Un pays exposé à des risques climatiques contrastés

Répondant à une question orale sur les mesures proactives face aux inondations, le ministre a rappelé que le Maroc fait face à une alternance de sécheresses prolongées et d’épisodes pluvieux intenses. Cette variabilité climatique accroît la vulnérabilité de plusieurs régions, notamment urbaines, et impose une adaptation rapide des politiques publiques.

Au cours des dix derniers jours, les chutes de neige et les précipitations ont permis d’enregistrer environ 482 millions de mètres cubes supplémentaires dans les retenues des barrages. Le taux de remplissage national avoisine désormais 34 pour cent, un niveau jugé significatif dans le contexte hydrique actuel. Selon le ministre, ces apports couvrent les besoins cumulés de régions clés comme Fès-Meknès, Souss-Massa, Béni Mellal-Khénifra et l’Oriental, soulignant à la fois l’importance stratégique des barrages et la nécessité d’une gestion fine des ressources.

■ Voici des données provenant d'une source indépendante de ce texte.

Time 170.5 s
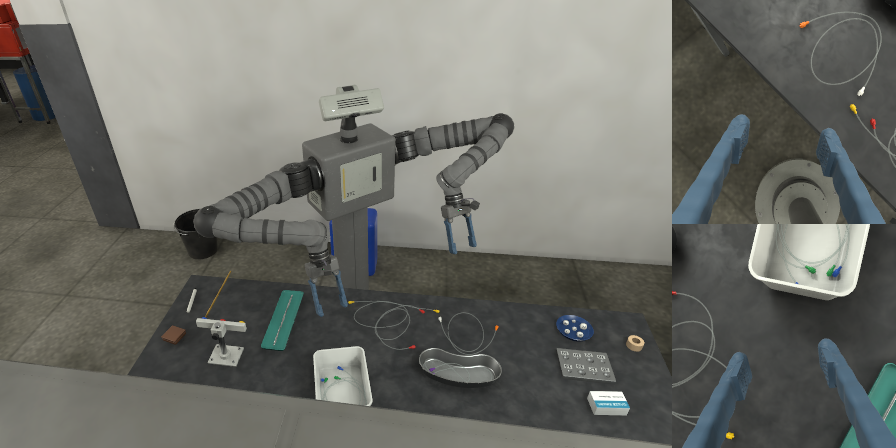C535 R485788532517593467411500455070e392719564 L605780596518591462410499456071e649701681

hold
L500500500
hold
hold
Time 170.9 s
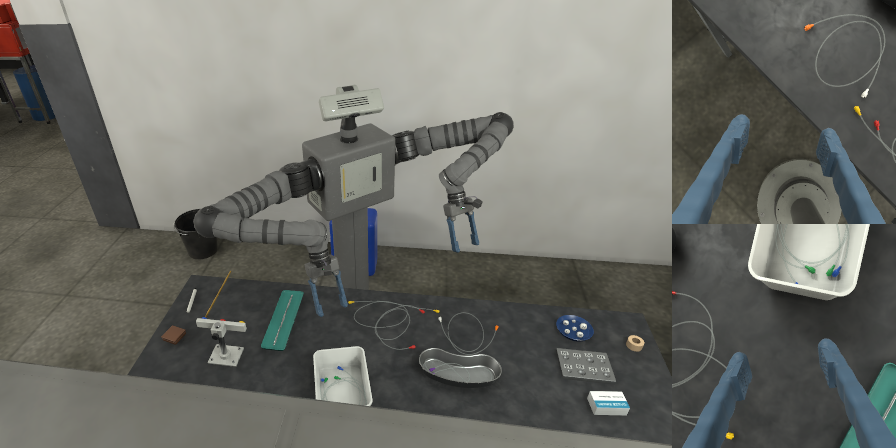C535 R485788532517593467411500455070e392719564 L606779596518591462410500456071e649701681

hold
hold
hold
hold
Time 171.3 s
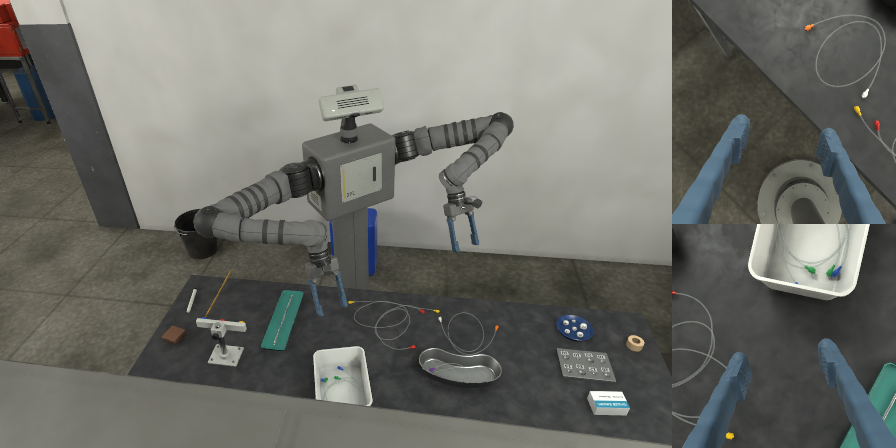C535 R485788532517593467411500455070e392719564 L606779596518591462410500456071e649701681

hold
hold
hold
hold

Le cas de Safi, révélateur de nouvelles contraintes

Évoquant les inondations récemment enregistrées à Safi, Nizar Baraka a expliqué que le barrage destiné à protéger la ville n’a reçu qu’un volume limité, environ 200.000 mètres cubes, alors que sa capacité atteint 3,5 millions de mètres cubes. Les pluies s’étant concentrées à l’intérieur même du tissu urbain, l’ouvrage n’a pas pu jouer pleinement son rôle de régulation.

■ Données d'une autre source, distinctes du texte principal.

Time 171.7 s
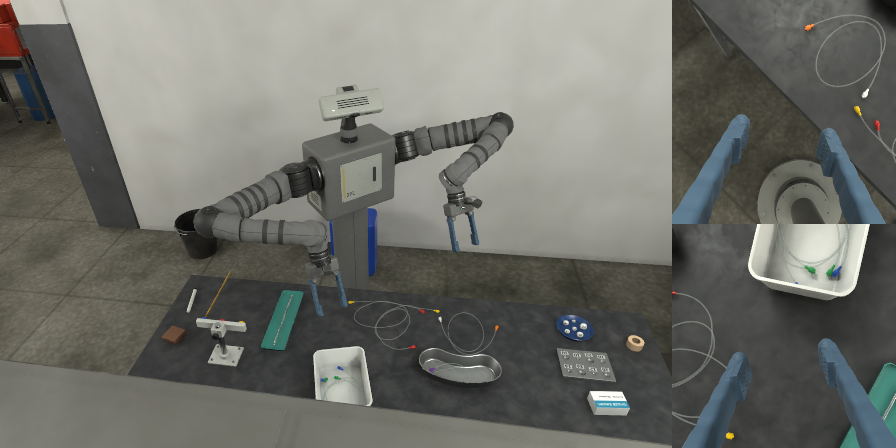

Pour éviter la répétition de tels scénarios, le ministère a lancé une étude spécifique afin d’identifier les solutions techniques et urbanistiques adaptées. Des mesures préventives sont prévues, de même que la réalisation de nouveaux ouvrages de protection, dans une approche plus intégrée tenant compte des spécificités locales.

Vigilance, cartographie et alerte précoce

Le ministre a également mis en avant le déploiement d’un dispositif national de sensibilisation et de veille, fondé sur l’émission régulière de bulletins d’alerte précoce. À Safi, des alertes avaient été diffusées les 8 et 9 décembre, appuyées par une plateforme numérique dédiée, offrant une carte de vigilance actualisée quotidiennement.

Autre chantier structurant : la révision complète de l’Atlas des zones exposées aux inondations. Jugé obsolète face aux effets du changement climatique, l’ancien référentiel sera remplacé par une cartographie actualisée, attendue pour l’année prochaine. L’objectif est d’identifier précisément les zones à risque afin d’anticiper les épisodes de fortes précipitations et d’adapter les plans d’aménagement.

Des projets étendus à l’échelle nationale

Entre 2021 et 2025, 33 projets de protection contre les inondations ont été réalisés dans plusieurs provinces, du nord au sud du Royaume. Quinze nouveaux projets sont en cours de lancement, tandis qu’un programme supplémentaire sera élaboré dès l’année prochaine par les agences des bassins hydrauliques.

Enfin, Nizar Baraka a souligné l’efficacité des systèmes d’alerte précoce, citant l’exemple de la région d’Ourika où leur activation, en août dernier, a permis d’éviter toute perte humaine. Un signal fort, selon lui, de la pertinence des efforts engagés pour faire face aux risques climatiques à venir.